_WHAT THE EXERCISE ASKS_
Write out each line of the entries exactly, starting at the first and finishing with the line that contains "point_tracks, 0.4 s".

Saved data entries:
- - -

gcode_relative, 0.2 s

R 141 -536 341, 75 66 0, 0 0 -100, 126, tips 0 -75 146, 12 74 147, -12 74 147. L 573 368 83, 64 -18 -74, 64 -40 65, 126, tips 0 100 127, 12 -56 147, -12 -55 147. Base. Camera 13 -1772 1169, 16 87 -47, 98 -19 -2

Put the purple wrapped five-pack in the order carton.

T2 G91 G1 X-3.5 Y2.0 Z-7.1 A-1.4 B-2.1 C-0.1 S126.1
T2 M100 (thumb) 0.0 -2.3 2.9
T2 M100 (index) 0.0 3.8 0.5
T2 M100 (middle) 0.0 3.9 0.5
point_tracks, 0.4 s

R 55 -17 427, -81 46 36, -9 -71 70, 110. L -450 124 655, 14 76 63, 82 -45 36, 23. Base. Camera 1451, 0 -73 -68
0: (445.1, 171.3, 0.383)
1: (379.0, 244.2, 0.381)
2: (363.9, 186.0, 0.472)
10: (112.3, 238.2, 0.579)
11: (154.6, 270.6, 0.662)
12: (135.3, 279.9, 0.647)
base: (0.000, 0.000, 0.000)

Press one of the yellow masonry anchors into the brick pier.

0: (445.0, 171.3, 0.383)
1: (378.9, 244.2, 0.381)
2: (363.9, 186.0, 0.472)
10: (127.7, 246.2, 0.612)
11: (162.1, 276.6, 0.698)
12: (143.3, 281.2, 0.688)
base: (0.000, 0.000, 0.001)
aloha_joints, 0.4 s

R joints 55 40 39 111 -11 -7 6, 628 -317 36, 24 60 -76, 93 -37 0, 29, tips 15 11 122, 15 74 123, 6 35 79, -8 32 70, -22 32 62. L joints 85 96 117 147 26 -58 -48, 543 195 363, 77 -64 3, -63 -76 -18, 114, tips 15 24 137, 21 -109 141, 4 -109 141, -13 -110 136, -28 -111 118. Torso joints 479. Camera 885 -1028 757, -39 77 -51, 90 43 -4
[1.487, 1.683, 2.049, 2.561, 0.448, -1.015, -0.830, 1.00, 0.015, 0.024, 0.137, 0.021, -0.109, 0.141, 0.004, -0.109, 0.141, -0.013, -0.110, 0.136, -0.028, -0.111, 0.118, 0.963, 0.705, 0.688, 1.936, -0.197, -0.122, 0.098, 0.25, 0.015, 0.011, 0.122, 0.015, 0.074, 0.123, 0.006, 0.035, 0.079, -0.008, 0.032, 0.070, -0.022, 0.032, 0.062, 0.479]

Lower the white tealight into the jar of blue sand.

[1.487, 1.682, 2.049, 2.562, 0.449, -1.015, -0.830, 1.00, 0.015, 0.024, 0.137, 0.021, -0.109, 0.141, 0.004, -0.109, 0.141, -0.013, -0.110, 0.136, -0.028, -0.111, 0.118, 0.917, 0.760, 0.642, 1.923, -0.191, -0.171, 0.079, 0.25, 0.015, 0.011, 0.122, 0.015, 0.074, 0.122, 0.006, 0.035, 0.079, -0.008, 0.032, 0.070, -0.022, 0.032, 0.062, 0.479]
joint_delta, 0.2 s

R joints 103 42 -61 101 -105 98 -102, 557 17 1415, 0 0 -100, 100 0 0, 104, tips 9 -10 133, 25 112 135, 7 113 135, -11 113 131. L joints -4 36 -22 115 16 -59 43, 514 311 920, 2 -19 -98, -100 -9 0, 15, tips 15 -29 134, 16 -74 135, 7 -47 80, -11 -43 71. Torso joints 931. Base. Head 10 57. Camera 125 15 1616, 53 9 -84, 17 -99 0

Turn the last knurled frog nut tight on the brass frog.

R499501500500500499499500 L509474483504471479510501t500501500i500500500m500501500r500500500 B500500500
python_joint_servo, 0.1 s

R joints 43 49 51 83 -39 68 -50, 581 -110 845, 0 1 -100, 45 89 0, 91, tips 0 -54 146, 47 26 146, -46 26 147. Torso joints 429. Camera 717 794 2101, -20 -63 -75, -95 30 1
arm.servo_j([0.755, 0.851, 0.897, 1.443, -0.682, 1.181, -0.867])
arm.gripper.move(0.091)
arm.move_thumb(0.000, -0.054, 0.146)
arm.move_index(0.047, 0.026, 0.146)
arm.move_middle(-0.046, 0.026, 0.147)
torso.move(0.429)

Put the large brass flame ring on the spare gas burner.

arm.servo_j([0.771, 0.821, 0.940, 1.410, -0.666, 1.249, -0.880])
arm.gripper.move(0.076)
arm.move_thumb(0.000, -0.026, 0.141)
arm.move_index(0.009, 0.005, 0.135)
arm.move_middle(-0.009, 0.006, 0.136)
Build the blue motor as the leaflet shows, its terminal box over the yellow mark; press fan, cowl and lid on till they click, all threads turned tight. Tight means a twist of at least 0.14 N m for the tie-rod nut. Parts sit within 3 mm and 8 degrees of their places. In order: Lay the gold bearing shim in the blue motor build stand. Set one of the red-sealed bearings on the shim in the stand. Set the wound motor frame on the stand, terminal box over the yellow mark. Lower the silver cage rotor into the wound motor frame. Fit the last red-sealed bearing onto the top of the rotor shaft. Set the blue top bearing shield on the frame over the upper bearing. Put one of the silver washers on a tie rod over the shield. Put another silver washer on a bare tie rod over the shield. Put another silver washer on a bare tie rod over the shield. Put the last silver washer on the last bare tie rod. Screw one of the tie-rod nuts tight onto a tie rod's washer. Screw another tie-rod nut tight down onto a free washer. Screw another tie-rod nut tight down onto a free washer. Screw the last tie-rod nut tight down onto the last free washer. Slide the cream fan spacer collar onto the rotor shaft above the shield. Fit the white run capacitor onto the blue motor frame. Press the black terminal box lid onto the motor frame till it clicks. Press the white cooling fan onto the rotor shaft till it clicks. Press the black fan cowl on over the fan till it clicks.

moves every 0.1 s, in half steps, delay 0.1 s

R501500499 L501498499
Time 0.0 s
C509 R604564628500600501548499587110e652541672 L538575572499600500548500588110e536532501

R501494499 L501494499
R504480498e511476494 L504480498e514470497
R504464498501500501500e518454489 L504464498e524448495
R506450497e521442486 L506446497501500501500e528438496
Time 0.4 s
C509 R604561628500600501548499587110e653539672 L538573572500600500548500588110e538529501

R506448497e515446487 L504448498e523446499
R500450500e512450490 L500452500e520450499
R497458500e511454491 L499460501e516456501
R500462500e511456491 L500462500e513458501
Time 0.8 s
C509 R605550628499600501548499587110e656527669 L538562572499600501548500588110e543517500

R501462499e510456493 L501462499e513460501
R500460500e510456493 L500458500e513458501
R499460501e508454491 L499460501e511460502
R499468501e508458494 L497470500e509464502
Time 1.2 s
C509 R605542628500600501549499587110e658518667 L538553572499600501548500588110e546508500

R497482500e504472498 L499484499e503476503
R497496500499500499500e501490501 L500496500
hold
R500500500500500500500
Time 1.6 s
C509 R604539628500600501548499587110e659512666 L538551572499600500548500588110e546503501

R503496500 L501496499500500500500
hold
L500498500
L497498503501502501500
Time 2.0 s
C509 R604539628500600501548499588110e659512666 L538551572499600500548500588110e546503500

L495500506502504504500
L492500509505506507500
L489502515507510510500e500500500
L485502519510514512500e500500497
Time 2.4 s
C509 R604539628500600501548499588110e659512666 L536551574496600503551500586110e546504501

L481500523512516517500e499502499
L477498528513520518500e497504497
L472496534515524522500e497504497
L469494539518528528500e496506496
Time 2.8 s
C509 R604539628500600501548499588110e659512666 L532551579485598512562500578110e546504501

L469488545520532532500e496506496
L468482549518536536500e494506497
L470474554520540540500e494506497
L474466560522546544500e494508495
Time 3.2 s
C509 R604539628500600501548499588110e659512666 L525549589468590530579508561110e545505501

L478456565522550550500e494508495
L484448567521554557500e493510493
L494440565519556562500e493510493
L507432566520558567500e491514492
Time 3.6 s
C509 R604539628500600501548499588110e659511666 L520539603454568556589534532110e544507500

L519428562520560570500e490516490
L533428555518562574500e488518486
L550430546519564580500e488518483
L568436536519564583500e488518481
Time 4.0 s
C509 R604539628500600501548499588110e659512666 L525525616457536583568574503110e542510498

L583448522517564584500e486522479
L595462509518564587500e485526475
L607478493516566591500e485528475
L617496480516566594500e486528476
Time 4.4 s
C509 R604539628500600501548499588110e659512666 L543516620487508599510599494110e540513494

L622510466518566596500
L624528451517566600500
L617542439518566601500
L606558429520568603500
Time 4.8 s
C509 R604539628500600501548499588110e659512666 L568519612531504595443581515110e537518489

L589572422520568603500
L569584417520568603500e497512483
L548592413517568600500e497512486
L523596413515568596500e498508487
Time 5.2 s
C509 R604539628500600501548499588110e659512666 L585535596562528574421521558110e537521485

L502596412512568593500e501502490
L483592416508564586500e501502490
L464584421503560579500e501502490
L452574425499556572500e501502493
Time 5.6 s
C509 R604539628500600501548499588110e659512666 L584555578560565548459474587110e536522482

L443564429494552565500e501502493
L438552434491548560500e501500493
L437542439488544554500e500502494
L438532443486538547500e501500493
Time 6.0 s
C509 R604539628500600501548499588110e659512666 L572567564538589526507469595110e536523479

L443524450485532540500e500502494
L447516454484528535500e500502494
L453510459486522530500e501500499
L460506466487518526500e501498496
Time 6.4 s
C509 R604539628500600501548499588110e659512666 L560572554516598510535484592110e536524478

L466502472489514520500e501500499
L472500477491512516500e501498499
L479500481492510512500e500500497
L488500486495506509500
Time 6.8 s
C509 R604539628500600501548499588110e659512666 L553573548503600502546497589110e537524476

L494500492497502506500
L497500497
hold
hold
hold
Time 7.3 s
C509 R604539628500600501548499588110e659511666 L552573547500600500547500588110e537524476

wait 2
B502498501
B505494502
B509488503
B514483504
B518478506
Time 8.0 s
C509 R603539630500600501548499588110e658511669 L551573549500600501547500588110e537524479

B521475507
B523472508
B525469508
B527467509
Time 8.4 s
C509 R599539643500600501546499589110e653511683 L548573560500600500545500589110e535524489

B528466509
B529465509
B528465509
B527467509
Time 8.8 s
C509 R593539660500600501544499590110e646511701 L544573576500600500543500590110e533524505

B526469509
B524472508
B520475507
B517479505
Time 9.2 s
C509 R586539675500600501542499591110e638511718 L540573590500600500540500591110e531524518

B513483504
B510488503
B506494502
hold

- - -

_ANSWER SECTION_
gcode_relative, 0.2 s

R 141 -536 341, 75 66 0, 0 0 -100, 126, tips 0 -75 146, 12 74 147, -12 74 147. L 573 368 83, 64 -18 -74, 64 -40 65, 126, tips 0 100 127, 12 -56 147, -12 -55 147. Base. Camera 13 -1772 1169, 16 87 -47, 98 -19 -2

Put the purple wrapped five-pack in the order carton.

T2 G91 G1 X-3.5 Y2.0 Z-7.1 A-1.4 B-2.1 C-0.1 S126.1
T2 M100 (thumb) 0.0 -2.3 2.9
T2 M100 (index) 0.0 3.8 0.5
T2 M100 (middle) 0.0 3.9 0.5
point_tracks, 0.4 s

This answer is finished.